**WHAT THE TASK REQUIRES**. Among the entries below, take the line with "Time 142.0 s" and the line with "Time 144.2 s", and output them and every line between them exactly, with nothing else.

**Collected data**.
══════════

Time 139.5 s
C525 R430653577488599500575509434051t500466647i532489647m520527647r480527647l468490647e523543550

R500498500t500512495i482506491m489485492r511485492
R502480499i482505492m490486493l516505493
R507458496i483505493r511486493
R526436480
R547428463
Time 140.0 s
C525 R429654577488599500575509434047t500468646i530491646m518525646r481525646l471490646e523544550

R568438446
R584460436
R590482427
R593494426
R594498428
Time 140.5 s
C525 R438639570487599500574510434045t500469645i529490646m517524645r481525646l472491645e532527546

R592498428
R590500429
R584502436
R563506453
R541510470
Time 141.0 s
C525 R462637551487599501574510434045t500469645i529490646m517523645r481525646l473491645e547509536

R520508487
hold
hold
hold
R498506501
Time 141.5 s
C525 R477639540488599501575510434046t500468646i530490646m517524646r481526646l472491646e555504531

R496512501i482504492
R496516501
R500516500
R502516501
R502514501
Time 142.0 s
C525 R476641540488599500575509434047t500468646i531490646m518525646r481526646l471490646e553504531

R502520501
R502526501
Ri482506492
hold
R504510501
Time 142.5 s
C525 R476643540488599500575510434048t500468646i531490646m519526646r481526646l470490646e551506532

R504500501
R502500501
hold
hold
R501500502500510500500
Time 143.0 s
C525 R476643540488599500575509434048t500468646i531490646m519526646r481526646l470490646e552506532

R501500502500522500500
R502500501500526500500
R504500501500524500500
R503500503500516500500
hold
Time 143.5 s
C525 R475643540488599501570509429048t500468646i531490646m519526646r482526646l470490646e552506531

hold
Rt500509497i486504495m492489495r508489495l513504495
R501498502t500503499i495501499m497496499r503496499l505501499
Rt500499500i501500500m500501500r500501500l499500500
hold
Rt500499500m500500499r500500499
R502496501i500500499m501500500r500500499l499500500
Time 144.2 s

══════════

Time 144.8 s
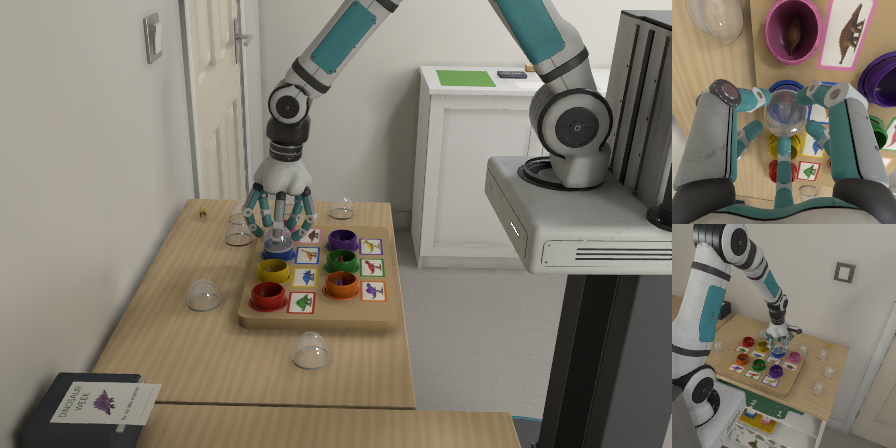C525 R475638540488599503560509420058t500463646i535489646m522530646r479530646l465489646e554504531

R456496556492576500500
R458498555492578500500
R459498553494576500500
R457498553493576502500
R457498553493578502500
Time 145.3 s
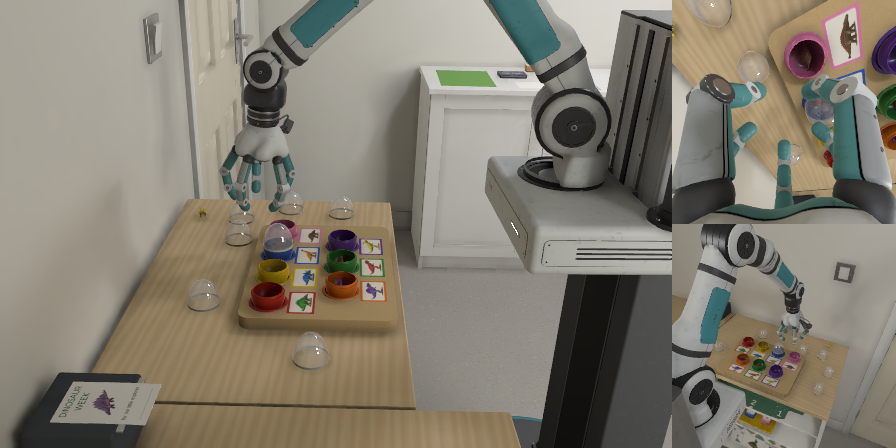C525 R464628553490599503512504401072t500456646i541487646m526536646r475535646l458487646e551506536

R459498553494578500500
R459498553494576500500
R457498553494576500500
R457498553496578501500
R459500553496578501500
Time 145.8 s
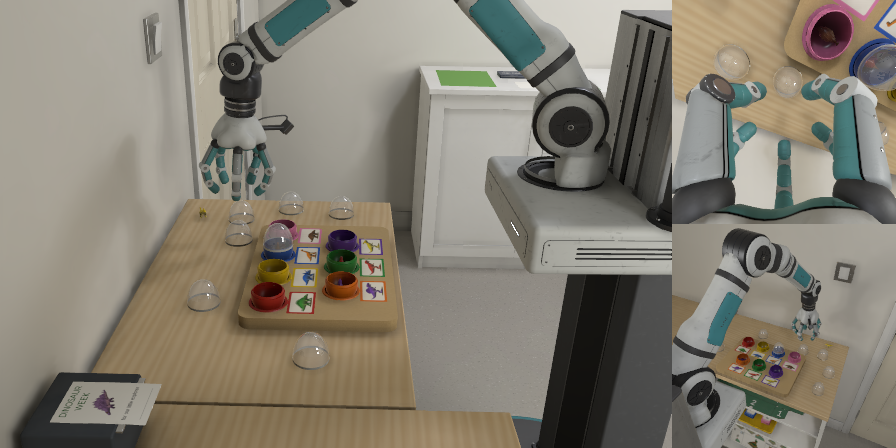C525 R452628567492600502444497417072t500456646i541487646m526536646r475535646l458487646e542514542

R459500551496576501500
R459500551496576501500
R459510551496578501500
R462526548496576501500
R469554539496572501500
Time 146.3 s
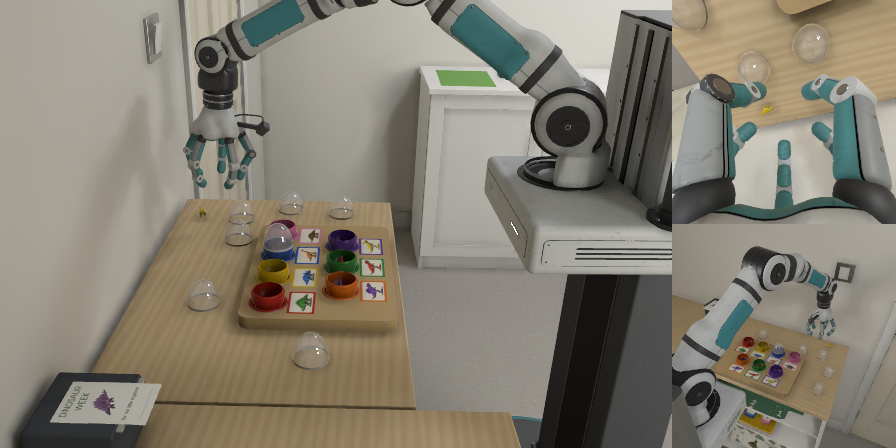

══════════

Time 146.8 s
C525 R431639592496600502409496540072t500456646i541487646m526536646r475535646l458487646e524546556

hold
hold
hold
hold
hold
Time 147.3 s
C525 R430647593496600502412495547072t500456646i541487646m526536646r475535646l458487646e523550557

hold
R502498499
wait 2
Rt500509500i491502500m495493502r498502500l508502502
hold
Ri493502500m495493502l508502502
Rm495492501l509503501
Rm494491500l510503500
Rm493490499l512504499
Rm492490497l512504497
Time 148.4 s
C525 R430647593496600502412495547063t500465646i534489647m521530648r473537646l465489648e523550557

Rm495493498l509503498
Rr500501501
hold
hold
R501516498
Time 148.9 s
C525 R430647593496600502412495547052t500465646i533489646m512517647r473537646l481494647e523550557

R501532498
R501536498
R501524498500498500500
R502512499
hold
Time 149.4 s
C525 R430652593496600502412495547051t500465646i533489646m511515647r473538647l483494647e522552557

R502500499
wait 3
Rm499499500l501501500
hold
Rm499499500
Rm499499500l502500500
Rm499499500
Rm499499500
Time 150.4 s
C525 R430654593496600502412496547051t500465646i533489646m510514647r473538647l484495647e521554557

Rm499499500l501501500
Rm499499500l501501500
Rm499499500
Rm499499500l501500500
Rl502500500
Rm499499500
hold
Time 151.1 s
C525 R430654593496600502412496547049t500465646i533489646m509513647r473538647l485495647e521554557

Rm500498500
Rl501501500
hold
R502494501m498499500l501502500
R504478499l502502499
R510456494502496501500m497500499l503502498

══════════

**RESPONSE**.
Time 142.0 s
C525 R476641540488599500575509434047t500468646i531490646m518525646r481526646l471490646e553504531

R502520501
R502526501
Ri482506492
hold
R504510501
Time 142.5 s
C525 R476643540488599500575510434048t500468646i531490646m519526646r481526646l470490646e551506532

R504500501
R502500501
hold
hold
R501500502500510500500
Time 143.0 s
C525 R476643540488599500575509434048t500468646i531490646m519526646r481526646l470490646e552506532

R501500502500522500500
R502500501500526500500
R504500501500524500500
R503500503500516500500
hold
Time 143.5 s
C525 R475643540488599501570509429048t500468646i531490646m519526646r482526646l470490646e552506531

hold
Rt500509497i486504495m492489495r508489495l513504495
R501498502t500503499i495501499m497496499r503496499l505501499
Rt500499500i501500500m500501500r500501500l499500500
hold
Rt500499500m500500499r500500499
R502496501i500500499m501500500r500500499l499500500
Time 144.2 s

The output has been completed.